No documento livro-cidades-sustentaveis (páginas 126-134)

DIREITO COLETIVO DO TRABALHO E COOPERATIVISMO POPULAR

1.1 O trabalho na autonomia da vontade ou da autonomia liberal

Na denominada Modernidade podemos afirmar que o mundo possível, para o Direito, é um mundo no qual o Estado reconhece, protege e pretende transformar todos os direitos em individuais.

Segundo Carlos Frederico Marés de Souza Filho

(...) a construção do Estado contemporâneo e de seu Direito foi marcada pelo individualismo jurídico ou pela transformação de um todo titular de direito em um indivíduo. Assim foi feito com as empresas, as sociedades e com o próprio Estado; criou-se a ficção de que cada um deles era uma pessoa, chamada de jurídica ou moral, individual. Assim também foi feito com os diferentes povos, criando a ficção de que cada povo indígena seria uma individualidade com direitos protegidos. Isto transformava s direitos essencialmente coletivos dos povos em direitos individuais4.

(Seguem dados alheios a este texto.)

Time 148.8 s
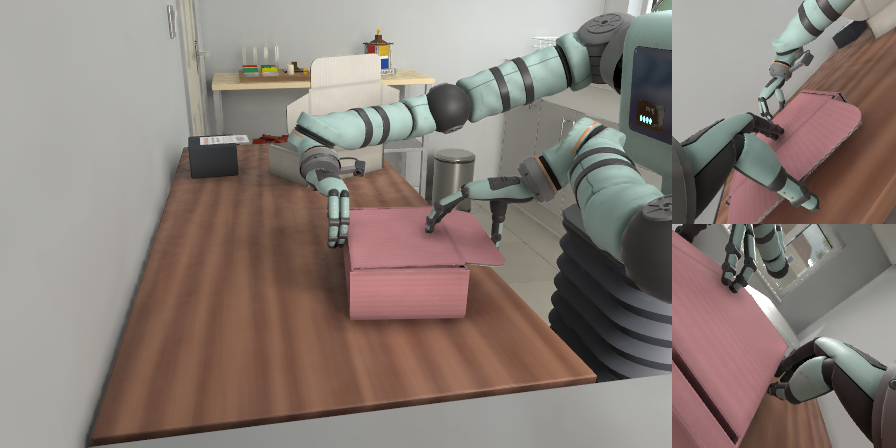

Na continuação do texto completa

O Direito contemporâneo, além de individualista, é dicotômico: às pessoas – indivíduos titulares de direitos – corresponde uma coisa, o bem jurídico protegido. A legitimidade desta relação se dá por meio de um contrato – acordo entre duas pessoas. É evidente que este esquema jurídico não poderia servir aos povos indígenas da América Latina, porque, mesmo que considerasse cada povo uma individualidade de direito, os bens protegidos (os bens que os povos precisam proteger) e sua legitimidade não têm nenhuma relação com a disponibilidade individual e com a origem contratual5.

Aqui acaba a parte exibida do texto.